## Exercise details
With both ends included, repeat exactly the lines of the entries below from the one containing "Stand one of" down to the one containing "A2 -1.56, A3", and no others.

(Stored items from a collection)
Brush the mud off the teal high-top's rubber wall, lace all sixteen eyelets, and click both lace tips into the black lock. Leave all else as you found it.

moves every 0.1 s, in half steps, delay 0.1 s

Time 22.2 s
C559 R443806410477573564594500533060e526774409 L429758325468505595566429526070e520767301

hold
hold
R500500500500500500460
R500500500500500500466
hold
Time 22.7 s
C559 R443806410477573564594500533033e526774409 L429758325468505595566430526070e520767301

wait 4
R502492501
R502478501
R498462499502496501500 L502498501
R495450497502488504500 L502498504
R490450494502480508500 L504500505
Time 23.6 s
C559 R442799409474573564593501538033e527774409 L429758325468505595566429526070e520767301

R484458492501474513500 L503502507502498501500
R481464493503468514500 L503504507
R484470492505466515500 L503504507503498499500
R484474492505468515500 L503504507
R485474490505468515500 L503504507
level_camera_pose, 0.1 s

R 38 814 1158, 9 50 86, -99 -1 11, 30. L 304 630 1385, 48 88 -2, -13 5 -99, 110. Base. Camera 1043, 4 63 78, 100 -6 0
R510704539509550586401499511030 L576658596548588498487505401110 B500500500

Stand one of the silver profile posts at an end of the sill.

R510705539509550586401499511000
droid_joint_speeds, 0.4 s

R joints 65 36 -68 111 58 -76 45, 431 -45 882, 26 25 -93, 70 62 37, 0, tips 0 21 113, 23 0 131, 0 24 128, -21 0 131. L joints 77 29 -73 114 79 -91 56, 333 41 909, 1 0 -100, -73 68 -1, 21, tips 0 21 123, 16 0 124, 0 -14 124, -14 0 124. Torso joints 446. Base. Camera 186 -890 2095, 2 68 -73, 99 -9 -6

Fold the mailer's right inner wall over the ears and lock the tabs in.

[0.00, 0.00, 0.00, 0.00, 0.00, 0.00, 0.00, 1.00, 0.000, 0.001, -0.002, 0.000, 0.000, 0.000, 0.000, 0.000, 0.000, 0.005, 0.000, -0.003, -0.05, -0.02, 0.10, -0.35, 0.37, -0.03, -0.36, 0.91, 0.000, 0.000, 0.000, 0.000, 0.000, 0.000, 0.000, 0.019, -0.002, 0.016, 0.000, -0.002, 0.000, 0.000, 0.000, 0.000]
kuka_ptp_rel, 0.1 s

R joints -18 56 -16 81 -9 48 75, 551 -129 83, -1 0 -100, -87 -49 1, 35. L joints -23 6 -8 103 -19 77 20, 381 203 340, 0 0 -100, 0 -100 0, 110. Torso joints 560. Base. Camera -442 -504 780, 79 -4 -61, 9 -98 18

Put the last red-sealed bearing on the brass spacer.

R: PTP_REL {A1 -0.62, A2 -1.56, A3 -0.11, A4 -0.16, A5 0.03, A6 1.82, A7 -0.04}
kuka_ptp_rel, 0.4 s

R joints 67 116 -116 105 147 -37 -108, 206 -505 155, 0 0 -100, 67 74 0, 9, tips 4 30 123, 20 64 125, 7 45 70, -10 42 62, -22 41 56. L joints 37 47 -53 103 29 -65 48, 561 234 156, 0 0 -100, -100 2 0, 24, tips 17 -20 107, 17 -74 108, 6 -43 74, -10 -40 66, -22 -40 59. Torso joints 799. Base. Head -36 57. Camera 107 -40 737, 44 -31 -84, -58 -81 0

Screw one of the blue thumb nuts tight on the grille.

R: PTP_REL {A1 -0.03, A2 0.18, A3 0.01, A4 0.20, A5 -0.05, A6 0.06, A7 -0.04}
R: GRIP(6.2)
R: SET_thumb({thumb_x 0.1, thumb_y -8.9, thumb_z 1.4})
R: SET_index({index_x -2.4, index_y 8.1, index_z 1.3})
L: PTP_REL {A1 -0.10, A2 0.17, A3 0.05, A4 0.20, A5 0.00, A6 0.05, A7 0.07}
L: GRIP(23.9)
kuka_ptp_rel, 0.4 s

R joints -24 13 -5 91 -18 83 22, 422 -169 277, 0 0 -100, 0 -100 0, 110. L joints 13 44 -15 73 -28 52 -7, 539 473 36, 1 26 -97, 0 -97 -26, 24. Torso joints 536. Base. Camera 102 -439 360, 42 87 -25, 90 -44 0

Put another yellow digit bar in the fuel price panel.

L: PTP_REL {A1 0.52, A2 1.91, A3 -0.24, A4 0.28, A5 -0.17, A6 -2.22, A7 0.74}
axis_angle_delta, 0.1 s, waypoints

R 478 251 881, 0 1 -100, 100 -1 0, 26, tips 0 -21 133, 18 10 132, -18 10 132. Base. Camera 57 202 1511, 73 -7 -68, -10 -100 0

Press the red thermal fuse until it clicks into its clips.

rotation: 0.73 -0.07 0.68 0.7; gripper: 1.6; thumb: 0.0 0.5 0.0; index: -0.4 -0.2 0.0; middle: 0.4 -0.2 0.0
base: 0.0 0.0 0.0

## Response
Stand one of the silver profile posts at an end of the sill.

R510705539509550586401499511000
droid_joint_speeds, 0.4 s

R joints 65 36 -68 111 58 -76 45, 431 -45 882, 26 25 -93, 70 62 37, 0, tips 0 21 113, 23 0 131, 0 24 128, -21 0 131. L joints 77 29 -73 114 79 -91 56, 333 41 909, 1 0 -100, -73 68 -1, 21, tips 0 21 123, 16 0 124, 0 -14 124, -14 0 124. Torso joints 446. Base. Camera 186 -890 2095, 2 68 -73, 99 -9 -6

Fold the mailer's right inner wall over the ears and lock the tabs in.

[0.00, 0.00, 0.00, 0.00, 0.00, 0.00, 0.00, 1.00, 0.000, 0.001, -0.002, 0.000, 0.000, 0.000, 0.000, 0.000, 0.000, 0.005, 0.000, -0.003, -0.05, -0.02, 0.10, -0.35, 0.37, -0.03, -0.36, 0.91, 0.000, 0.000, 0.000, 0.000, 0.000, 0.000, 0.000, 0.019, -0.002, 0.016, 0.000, -0.002, 0.000, 0.000, 0.000, 0.000]
kuka_ptp_rel, 0.1 s

R joints -18 56 -16 81 -9 48 75, 551 -129 83, -1 0 -100, -87 -49 1, 35. L joints -23 6 -8 103 -19 77 20, 381 203 340, 0 0 -100, 0 -100 0, 110. Torso joints 560. Base. Camera -442 -504 780, 79 -4 -61, 9 -98 18

Put the last red-sealed bearing on the brass spacer.

R: PTP_REL {A1 -0.62, A2 -1.56, A3 -0.11, A4 -0.16, A5 0.03, A6 1.82, A7 -0.04}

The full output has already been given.